A frequent mistake that many people make when considering the concept of social or economic collapse is to imagine how people and groups will behave tomorrow based on how people behave today. It is, though, extremely difficult to predict human behavior in the face of terminal chaos. What we might expect, or what Hollywood fantasy might showcase for entertainment purposes, may not be what actually happens when society breaks down.

They Do Nothing. It’s sad to say, but the majority of people, regardless of the time or place in history, have a bad habit of ignoring the obvious.

They Sabotage Themselves With Paranoia. Even in the early stages of a social breakdown when infrastructure is still operational, paranoia among individuals and groups can spread like a poison.

They Become Shaky And Unreliable When The Going Gets Tough. This is why early organization is so important; it gives you time to learn the limitations and failings of the people around you before the SHTF.

They Become Hotheads And Tyrants. On the other side of the coin, there are those individuals who believe that if they can control everything and everyone in their vicinity then this will somehow mitigate the chaos of the world around them. They are people who secretly harbor fantasies of being kings during collapse.

They Become Political Extremists. Throughout most modern collapses, two politically extreme ideologies tend to bubble to the surface — communism and fascism. Both come from the same root psychosis, the psychosis of collectivism.

They Become Religious Zealots. Zealotry is essentially fanaticism to the point of complete moral ambiguity. Everyone who does not believe the way the zealot believes is the “other,” and the other is an enemy that must be annihilated.

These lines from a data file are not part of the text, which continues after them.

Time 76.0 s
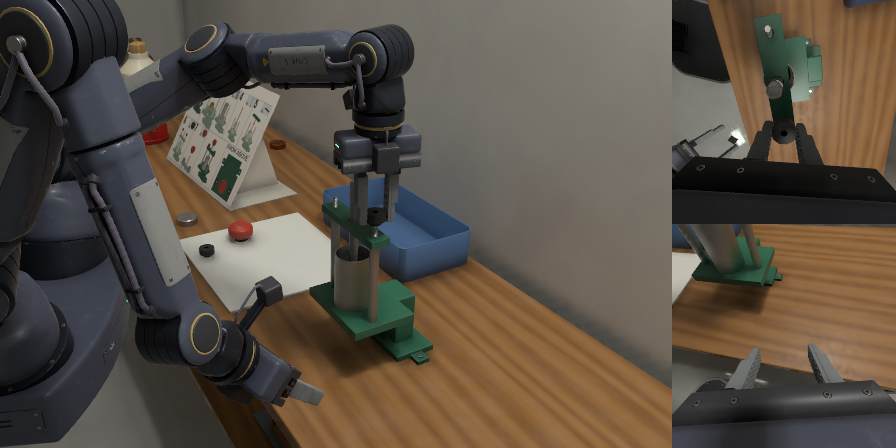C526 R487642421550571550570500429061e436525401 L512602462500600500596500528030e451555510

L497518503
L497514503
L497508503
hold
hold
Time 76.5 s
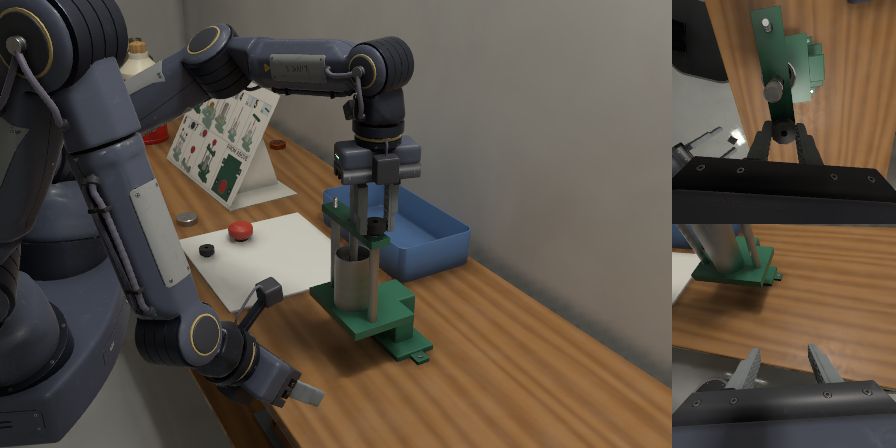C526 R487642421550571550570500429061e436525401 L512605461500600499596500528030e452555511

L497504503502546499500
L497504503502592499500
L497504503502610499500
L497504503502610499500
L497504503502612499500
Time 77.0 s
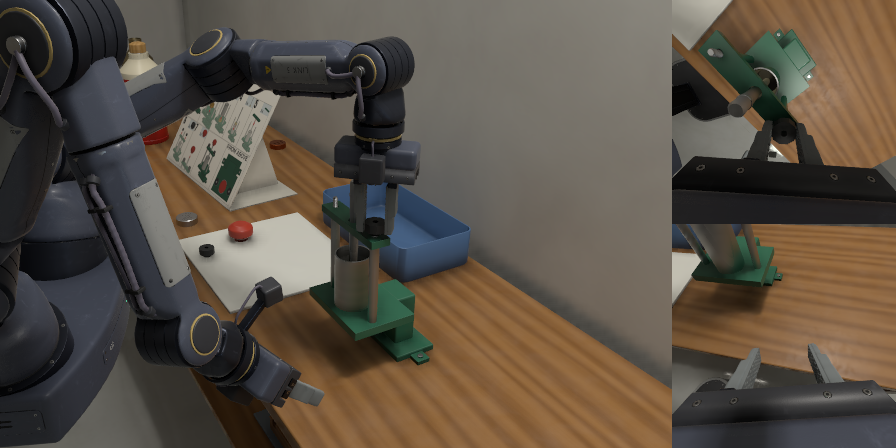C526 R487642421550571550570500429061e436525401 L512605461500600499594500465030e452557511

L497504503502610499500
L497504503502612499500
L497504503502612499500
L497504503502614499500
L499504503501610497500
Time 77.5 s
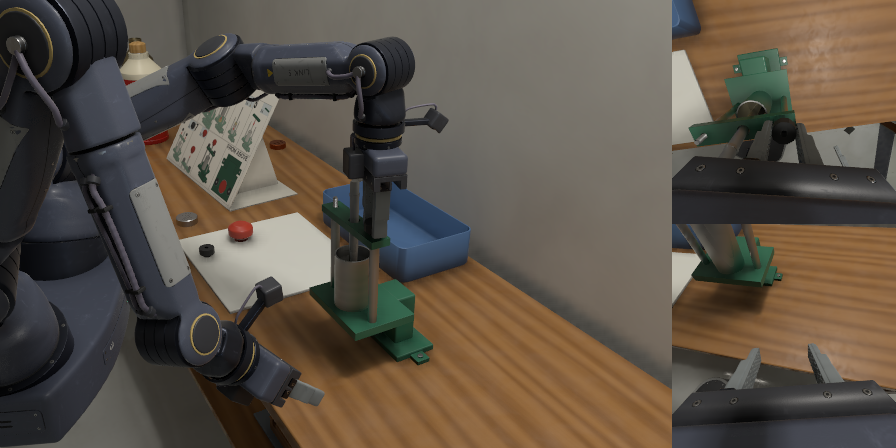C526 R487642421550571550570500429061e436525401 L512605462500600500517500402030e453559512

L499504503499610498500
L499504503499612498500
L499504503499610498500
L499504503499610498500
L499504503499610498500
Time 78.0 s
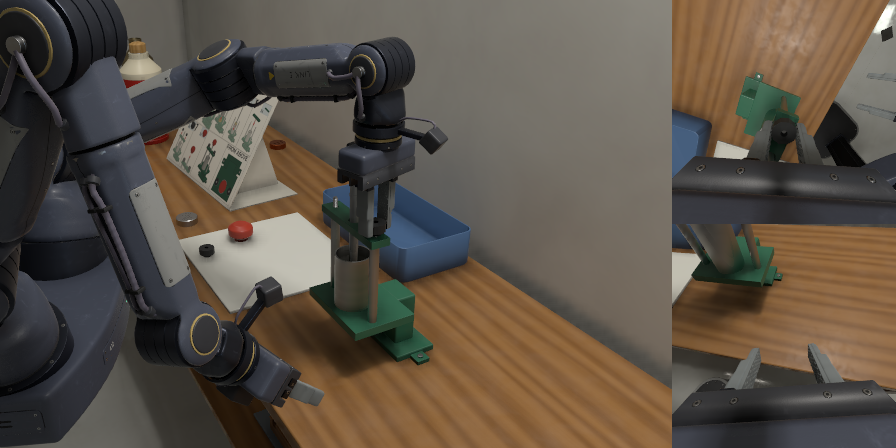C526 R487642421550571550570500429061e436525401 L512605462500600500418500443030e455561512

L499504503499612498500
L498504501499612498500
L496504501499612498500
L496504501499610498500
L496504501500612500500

They Abandon Their Moral Compass. Morally relative people when discovered are usually the first to be routed out or the first to die in survival situations because they cannot be trusted. No one wants to cooperate with them except perhaps other morally relative people.

Despite my basic disagreement that it’s possible to prepare effectively anymore for industrial collapse (or indeed that survival is necessarily a desirable thing in a collapse scenario), the advice seems to me pretty solid given the caveat that it’s “extremely difficult to predict human behavior in the face of terminal chaos.” However, they’re all negative lessons. One can certainly learn from the mistakes of history and attempt to avoid repeating them. (We have a predictably poor track record of learning from historical mistakes.) It may well be a case of hindsight bias that what looks perfectly clear from past examples can be used as a sort of template for best-laid-plans for both the process and aftermath of what may well be (by the article’s own admission) a protracted phase of social unrest and breakdown.

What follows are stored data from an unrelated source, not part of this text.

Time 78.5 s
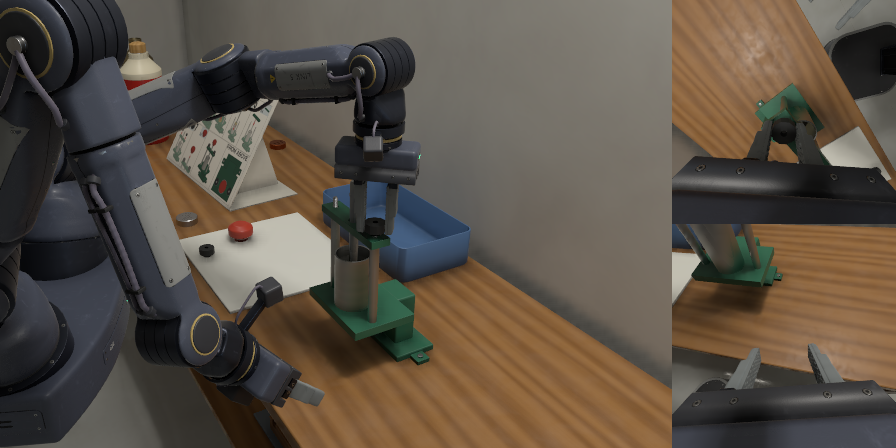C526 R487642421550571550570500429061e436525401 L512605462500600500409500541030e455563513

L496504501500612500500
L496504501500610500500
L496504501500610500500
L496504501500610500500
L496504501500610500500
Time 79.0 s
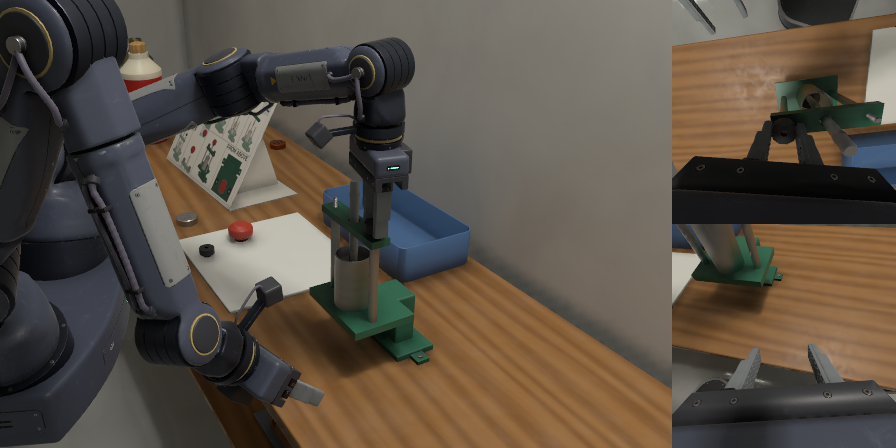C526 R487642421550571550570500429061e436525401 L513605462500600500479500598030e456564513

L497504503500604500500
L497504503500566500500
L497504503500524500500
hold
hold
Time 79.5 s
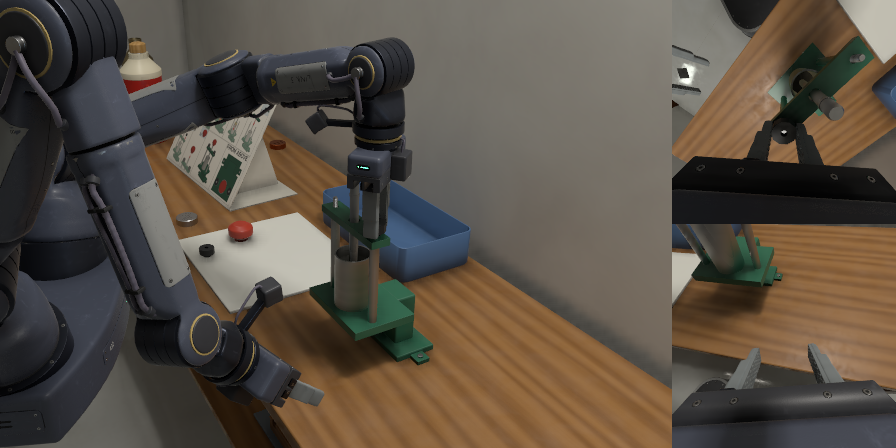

That said, let me argue just one thing, namely, why it may not be stupid (as the article opines rather flatly) after all to do nothing in preparation for rather foreseeable difficulties. Long answer short, it simply won’t matter. Whatever the precipitating event or process, the collapse of industrial civilization, unlike previous civilizational collapses, will be global. Moreover, it will be accompanied by ecological collapse and a global extinction event (process) on par with at least five previous mass extinctions. The world will thus be wrecked for human habitation on anything but the shortest additional term over those who perish at the outset. This is before one takes into account climate change (already underway but could become abrupt and nonlinear at any time) and the inevitable irradiation of the planet when 400+ nuclear sites go critical.

It’s not unusual for me to be accused of a convenient fatalism, of doing nothing because the alternative (doing something) is too difficult. That accusation sticks, of course; I won’t dispute it. However, my reading of trends guarantees the impossibility of stalling, much less reversing, our current trajectory and further suggests that the window of opportunity closed approximately forty years ago during the oil crisis and ecology movement of the 1970s. I would certainly throw my weight, influence, and effort (which are for all practical purposes nil) behind doing what is still possible to undo the worst instances of human corruption and despoliation. In addition, it seems to me worthwhile to map out what it would mean to meet our collective doom with grace, integrity, and yes, grim determination. That’s not doing nothing, but I’ve seen remarkably little discussion of those possible responses. What I see plenty of instead is a combination of bunker mentality and irrational desire for righteous punishment of perpetual enemies as we each cross death’s door. Both are desperate last hurrahs, final expressions of human frailty in the face of intractable and unfathomable loss. These, too, are the false promises of the last crop of presidential hopefuls, who ought to know quite well that presiding over collapse might just be worst possible vantage point, possessed of the full power of the state yet unable to overcome the force of momentum created by our own history.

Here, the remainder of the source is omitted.